Education sector unions have denied claims by basic education minister Angie Motshekga that a plan for the reopening of schools had been agreed on by all stakeholders.

The denial could put into jeopardy the government’s plan to open schools by June 1 as the unions have in the past week ordered their members not to return to work.

The unions have also warned the minister against addressing a scheduled media briefing this week, saying moves to announce when schools will restart are eroding public confidence.

“The rush to announce dates before assessing the practical situation is damaging to the reputation of the education system,” the unions said in a joint statement issued on Tuesday, following a recent meeting with Motshekga to consider the state of readiness for the reopening of schools.

These unions included the SA Democratic Teachers Union (Sadtu), the National Teachers Union (Natu), the National Professional Teachers’ Organisation of SA (Naptosa), the Professional Educators’ Union (Peu) and the Suid-Afrikaanse Onderwysers Unie (Saou).

Department spokesperson Elijah Mhlanga has said in a statement that Motshekga will brief the media on Thursday “on the preparations towards the reopening of schools” and will provide details including the final dates and detailed plans for a phased approach to the reopening of schools.

Motshekga announced in April that schools would restart in a phased manner from June 1. Office workers were to resume work on May 4, school management teams on May 11, and teachers on May 18, the minister said in April.

However, on May 10, Sadtu said it would not allow its members to report for duty because the basic education department had failed to meet minimum requirements to ensure their safety.

The unions said there was no truth to the impression created by the department that unions were consulted and agreed on a plan to restart schools.

“The manner in which the department is conducting itself on the consultations is causing a trust deficit with the unions and this must be addressed.
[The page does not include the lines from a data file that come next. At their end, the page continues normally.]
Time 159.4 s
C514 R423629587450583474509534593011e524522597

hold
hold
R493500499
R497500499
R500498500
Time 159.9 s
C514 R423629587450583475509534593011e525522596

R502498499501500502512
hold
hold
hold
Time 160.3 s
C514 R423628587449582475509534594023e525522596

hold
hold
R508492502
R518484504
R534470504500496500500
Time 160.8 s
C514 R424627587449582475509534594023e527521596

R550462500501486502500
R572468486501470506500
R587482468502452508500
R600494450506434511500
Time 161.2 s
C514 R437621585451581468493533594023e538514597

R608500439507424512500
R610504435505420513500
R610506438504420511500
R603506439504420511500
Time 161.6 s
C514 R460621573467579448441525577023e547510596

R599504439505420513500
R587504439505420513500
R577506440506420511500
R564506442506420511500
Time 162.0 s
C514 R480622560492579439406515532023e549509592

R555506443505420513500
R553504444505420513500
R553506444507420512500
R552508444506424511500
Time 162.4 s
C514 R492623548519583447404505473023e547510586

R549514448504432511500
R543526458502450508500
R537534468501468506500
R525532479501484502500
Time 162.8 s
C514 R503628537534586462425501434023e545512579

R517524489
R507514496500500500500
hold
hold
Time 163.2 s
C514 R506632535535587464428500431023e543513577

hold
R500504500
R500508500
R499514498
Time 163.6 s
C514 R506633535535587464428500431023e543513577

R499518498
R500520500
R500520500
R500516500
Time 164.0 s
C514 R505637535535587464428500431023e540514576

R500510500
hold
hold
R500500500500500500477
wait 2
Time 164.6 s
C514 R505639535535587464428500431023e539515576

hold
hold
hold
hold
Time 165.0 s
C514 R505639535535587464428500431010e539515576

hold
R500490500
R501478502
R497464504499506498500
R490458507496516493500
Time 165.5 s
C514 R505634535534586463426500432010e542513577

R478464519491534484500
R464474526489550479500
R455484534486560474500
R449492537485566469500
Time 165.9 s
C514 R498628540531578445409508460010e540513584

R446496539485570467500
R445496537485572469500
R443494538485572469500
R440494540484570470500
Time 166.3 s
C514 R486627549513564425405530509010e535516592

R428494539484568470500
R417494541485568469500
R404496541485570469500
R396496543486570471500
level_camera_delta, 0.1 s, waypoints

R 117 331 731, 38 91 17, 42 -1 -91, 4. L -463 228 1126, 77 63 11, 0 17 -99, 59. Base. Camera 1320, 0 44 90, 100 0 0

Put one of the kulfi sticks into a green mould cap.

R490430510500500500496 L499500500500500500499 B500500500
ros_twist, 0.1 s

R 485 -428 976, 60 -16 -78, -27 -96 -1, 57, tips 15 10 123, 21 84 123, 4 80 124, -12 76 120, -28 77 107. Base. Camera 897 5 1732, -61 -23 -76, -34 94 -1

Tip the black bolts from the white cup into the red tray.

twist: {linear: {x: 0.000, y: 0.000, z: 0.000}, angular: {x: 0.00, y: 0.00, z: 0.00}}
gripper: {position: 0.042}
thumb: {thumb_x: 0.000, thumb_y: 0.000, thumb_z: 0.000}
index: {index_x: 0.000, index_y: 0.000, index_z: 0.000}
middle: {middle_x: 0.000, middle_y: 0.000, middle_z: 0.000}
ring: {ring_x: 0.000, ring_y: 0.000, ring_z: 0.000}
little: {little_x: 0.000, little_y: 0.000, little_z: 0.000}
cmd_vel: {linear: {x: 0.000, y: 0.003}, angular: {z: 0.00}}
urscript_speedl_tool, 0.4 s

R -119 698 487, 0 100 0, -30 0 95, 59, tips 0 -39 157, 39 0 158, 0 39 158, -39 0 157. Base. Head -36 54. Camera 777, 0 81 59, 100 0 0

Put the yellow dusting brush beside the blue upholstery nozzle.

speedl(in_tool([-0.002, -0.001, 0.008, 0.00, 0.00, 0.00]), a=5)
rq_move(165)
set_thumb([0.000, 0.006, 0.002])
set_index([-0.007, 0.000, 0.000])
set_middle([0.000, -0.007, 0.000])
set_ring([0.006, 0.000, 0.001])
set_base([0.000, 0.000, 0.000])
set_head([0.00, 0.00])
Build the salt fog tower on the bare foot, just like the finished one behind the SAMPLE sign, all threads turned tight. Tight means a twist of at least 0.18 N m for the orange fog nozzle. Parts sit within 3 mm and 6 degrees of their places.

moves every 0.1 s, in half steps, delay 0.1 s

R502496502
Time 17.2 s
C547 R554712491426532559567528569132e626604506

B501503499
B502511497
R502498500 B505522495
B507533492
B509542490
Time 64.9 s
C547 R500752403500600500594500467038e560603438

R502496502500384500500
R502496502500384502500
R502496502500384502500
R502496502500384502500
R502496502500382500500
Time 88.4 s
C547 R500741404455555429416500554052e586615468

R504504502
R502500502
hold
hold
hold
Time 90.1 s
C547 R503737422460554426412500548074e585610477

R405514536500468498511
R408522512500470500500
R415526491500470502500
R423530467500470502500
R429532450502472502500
The [department must] desist from misleading the public about unions having agreed on everything. We all want to see a smooth reopening of the schools,” the unions said.

The meeting resolved to use the week of May 11-15 to allow provinces to comply with the non-negotiable commitments, such as the fumigation and disinfecting of schools, proper school infrastructure in the form of proper toilet facilities, observance of social distancing, reduction in class sizes, provision of soap, sanitisers and masks, and the screening of pupils, teachers and support personnel.

“To avoid confusion we agreed that the schools must be having the essentials such as the PPEs [personal protective equipment], sanitisers and education support personnel to help the SMTs [school management teams] to prepare to receive the teachers,” the unions said.

“The only date agreed upon was May 18 for the SMTs to fully report for duty and any other tentative date would be considered based on the readiness checklist.”

Motshekga told Business Day on Wednesday: “The final decision for the opening of schools is the authority and responsibility of the minister after consultations with provincial departments of education. The final date will be announced after it has been finalised at that level.”

She said discussions with unions continued to be an “ongoing activity and the media conference will be confirmed and its contents will also be determined then”.